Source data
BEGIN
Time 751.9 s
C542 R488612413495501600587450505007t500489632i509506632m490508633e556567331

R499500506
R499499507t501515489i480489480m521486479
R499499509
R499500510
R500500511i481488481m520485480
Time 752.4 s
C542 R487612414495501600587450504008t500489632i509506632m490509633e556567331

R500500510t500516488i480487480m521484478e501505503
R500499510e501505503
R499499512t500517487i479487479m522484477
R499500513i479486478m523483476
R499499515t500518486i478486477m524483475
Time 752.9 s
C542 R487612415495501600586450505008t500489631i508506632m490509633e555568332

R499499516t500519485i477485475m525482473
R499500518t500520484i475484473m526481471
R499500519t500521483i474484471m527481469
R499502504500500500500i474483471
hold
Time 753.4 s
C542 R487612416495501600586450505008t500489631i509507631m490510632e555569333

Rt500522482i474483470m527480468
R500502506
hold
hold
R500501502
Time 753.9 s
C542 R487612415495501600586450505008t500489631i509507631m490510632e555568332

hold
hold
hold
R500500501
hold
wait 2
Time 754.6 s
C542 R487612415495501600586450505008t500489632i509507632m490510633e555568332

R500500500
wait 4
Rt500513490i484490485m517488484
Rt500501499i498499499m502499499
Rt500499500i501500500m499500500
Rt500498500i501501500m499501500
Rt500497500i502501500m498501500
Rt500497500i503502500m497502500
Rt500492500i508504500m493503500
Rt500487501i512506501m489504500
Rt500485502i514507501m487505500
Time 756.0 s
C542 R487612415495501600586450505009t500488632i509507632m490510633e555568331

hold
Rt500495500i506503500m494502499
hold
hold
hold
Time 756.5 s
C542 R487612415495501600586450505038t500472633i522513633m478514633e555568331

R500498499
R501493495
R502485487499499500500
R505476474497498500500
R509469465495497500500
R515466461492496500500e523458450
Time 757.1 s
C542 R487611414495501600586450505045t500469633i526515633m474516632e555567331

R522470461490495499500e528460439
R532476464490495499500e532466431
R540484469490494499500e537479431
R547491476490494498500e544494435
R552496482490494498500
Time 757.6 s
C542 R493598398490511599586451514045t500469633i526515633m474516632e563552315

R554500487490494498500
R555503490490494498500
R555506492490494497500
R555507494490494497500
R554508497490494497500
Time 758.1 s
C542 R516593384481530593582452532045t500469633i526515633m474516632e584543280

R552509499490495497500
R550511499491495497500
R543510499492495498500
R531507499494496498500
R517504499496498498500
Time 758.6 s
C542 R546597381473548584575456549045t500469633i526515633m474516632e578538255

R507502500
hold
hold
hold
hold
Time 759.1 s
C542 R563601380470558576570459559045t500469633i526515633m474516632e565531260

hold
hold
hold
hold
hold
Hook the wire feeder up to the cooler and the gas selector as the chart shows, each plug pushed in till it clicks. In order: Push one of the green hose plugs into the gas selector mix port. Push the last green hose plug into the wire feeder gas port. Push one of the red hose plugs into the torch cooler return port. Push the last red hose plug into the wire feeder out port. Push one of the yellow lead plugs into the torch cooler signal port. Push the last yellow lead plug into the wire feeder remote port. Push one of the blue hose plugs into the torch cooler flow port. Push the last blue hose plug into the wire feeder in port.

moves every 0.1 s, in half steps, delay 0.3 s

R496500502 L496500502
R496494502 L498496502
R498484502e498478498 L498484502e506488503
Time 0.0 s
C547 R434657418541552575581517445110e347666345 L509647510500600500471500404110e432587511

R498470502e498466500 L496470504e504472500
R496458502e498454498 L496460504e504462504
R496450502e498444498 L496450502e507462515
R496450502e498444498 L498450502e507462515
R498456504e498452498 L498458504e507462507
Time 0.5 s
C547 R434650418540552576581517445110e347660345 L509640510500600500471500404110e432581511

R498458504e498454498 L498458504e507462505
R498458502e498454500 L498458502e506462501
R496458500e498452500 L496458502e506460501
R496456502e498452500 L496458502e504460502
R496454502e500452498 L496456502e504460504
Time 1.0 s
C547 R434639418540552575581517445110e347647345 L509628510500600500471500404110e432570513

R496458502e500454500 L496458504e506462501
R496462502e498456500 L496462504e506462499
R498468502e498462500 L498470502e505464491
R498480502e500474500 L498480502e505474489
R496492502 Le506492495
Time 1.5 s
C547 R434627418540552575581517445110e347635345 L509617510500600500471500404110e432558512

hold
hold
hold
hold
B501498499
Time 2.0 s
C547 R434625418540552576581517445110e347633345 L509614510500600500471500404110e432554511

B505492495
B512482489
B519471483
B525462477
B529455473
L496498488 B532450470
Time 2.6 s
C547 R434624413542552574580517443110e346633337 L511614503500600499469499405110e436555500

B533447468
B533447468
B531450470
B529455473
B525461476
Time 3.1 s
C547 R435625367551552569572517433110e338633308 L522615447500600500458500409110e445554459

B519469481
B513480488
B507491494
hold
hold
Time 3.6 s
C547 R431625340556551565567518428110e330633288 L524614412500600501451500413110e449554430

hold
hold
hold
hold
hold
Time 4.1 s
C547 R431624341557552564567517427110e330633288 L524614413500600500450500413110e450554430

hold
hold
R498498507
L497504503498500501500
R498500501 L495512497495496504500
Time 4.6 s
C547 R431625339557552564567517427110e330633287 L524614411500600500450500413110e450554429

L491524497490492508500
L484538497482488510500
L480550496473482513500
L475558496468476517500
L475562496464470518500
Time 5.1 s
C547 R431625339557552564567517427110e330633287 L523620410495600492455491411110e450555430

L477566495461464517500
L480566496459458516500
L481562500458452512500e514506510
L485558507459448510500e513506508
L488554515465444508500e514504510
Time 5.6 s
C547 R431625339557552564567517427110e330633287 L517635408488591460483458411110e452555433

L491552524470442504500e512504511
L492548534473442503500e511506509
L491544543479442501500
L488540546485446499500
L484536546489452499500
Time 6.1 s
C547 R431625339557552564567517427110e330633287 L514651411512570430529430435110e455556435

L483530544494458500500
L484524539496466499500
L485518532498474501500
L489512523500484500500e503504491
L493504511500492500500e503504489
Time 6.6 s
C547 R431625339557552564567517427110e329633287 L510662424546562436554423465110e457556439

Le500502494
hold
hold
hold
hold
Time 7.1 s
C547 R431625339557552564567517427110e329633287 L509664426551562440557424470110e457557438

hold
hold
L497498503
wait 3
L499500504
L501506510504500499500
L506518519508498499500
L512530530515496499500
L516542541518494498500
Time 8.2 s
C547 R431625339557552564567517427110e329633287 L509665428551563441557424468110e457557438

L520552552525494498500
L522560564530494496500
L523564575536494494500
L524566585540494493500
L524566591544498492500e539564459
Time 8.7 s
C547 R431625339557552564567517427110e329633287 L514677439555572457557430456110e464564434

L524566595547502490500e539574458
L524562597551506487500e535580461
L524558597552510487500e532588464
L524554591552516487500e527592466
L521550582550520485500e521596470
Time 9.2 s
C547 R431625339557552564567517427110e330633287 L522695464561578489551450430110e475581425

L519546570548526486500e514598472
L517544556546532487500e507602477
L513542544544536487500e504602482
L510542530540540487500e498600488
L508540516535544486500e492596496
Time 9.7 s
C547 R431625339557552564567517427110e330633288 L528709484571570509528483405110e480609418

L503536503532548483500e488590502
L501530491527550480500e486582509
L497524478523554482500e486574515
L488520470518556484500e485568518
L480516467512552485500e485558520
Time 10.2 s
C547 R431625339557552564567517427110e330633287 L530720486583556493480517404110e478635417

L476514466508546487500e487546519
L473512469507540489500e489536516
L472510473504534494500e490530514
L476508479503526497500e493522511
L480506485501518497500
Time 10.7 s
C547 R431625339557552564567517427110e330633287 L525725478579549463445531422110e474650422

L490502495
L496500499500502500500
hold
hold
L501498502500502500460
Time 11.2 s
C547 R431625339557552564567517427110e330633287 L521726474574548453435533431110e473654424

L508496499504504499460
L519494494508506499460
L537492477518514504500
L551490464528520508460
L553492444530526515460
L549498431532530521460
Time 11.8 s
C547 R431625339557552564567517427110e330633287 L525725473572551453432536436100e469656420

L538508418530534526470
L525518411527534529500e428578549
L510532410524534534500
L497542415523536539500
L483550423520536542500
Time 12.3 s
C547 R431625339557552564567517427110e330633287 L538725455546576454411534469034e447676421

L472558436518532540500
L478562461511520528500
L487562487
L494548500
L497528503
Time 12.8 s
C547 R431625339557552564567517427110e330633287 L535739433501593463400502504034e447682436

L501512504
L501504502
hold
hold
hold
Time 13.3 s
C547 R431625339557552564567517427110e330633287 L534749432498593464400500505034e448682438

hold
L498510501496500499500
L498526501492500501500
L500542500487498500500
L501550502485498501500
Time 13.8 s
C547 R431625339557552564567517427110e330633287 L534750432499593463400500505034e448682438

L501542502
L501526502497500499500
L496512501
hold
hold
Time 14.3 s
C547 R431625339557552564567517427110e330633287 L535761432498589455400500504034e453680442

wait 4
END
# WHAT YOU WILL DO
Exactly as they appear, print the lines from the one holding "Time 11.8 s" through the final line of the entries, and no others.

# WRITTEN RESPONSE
Time 11.8 s
C547 R431625339557552564567517427110e330633287 L525725473572551453432536436100e469656420

L538508418530534526470
L525518411527534529500e428578549
L510532410524534534500
L497542415523536539500
L483550423520536542500
Time 12.3 s
C547 R431625339557552564567517427110e330633287 L538725455546576454411534469034e447676421

L472558436518532540500
L478562461511520528500
L487562487
L494548500
L497528503
Time 12.8 s
C547 R431625339557552564567517427110e330633287 L535739433501593463400502504034e447682436

L501512504
L501504502
hold
hold
hold
Time 13.3 s
C547 R431625339557552564567517427110e330633287 L534749432498593464400500505034e448682438

hold
L498510501496500499500
L498526501492500501500
L500542500487498500500
L501550502485498501500
Time 13.8 s
C547 R431625339557552564567517427110e330633287 L534750432499593463400500505034e448682438

L501542502
L501526502497500499500
L496512501
hold
hold
Time 14.3 s
C547 R431625339557552564567517427110e330633287 L535761432498589455400500504034e453680442

wait 4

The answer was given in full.